Give an example of a function who is nondifferentiable on (0, 2) but has an antiderivative on (0, 2)

Question

Originally when I was playing around with this problem, I tried to first find a function who was differentiable, but whose derivative was not differentiable at a specific point. So I figured out the piecewise function $x^2$ for x > 0 and 0 for x $\leq$ 0 satisfied my conditions. However, I need this to be on the interval (0, 2) so I thought, I could just shift the graph over by 1 and change where the graph switches from 0 to 1. So I have $(x-1)^2$ for x > 1 and 0 for x $\leq$ 1. But now I need to change this to be a function who is nondifferentiable on (0, 2) and still has an antiderivative on (0, 2). So I just took the derivatives of the two pieces of my function to finally get $2(x-1)$ for x > 1 and 0 for x $\leq$ 1. However, I was trying to check this by using the limit definition of the derivative, and I'm not sure my example works. Can someone clarify?

Answer 1

Your approach is admirable, but I think that you're overthinking this. The function $$ f(x) = |x-1| = \begin{cases} 1-x& x < 1\\ x - 1 & x \geq 1 \end{cases} $$ Is not differentiable in $(0,2)$ (since it is not differentiable at $x=1$), but has an antiderivative (since it is continuous on $(0,2)$).

Answer 2

Your example of $(x-1)^2$ for $x \gt 1$ and zero otherwise does not work as its derivative at $x=1$ is zero and so it has a derivative everywhere.
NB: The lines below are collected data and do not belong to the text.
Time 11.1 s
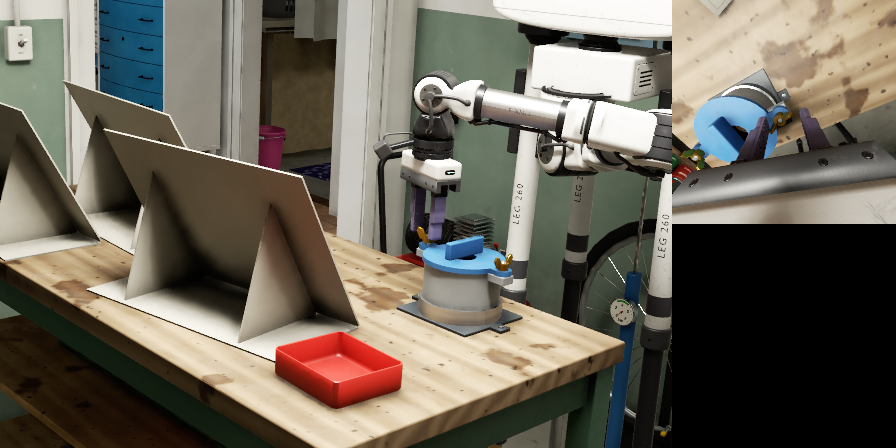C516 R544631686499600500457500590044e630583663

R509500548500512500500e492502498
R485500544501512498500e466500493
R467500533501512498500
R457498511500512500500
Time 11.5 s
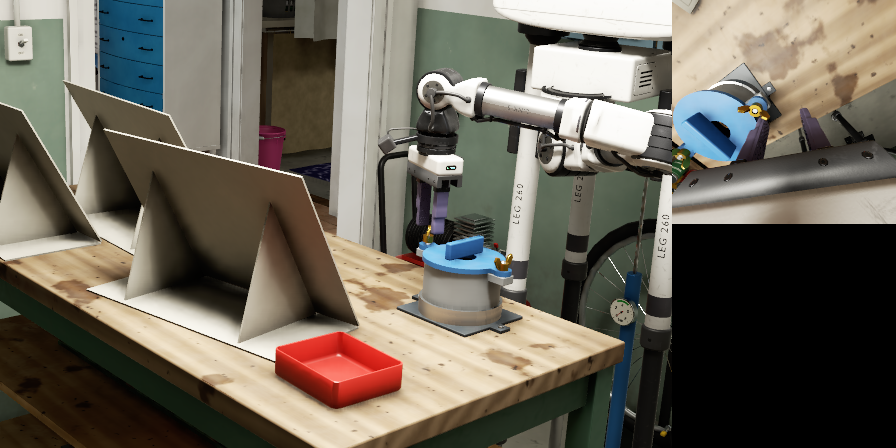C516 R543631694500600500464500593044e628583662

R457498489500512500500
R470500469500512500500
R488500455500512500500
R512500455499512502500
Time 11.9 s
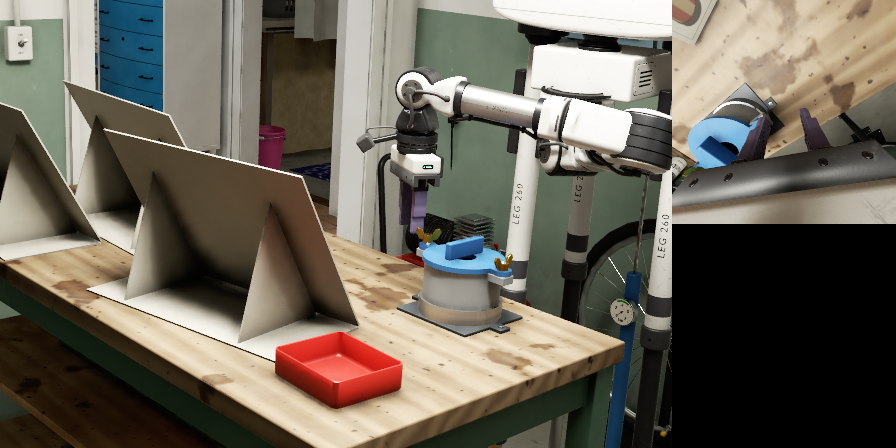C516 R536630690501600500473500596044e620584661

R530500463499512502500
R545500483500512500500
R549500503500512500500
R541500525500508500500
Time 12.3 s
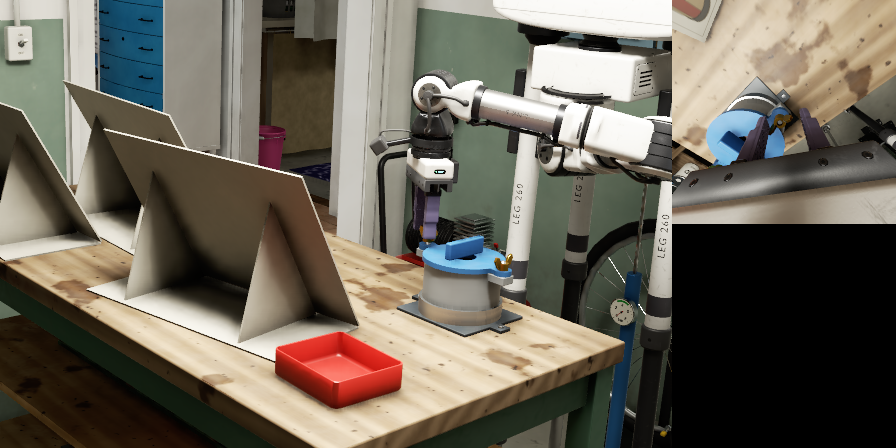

But $2(x-1)$ for $x \gt 1$ and zero otherwise does work as it has no derivative when $x=1$ but it has an anti-derivative the previous function.

If you want a continuous function that has no derivative anywhere but has an antiderivative, try the Weierstrass function $$f(x)=\sum_{n=0} ^\infty a^n \cos(b^n \pi x)$$ where $0\lt a \lt 1$, $b$ is a positive odd integer, and $ab \gt 1+\frac{3}{2} \pi$.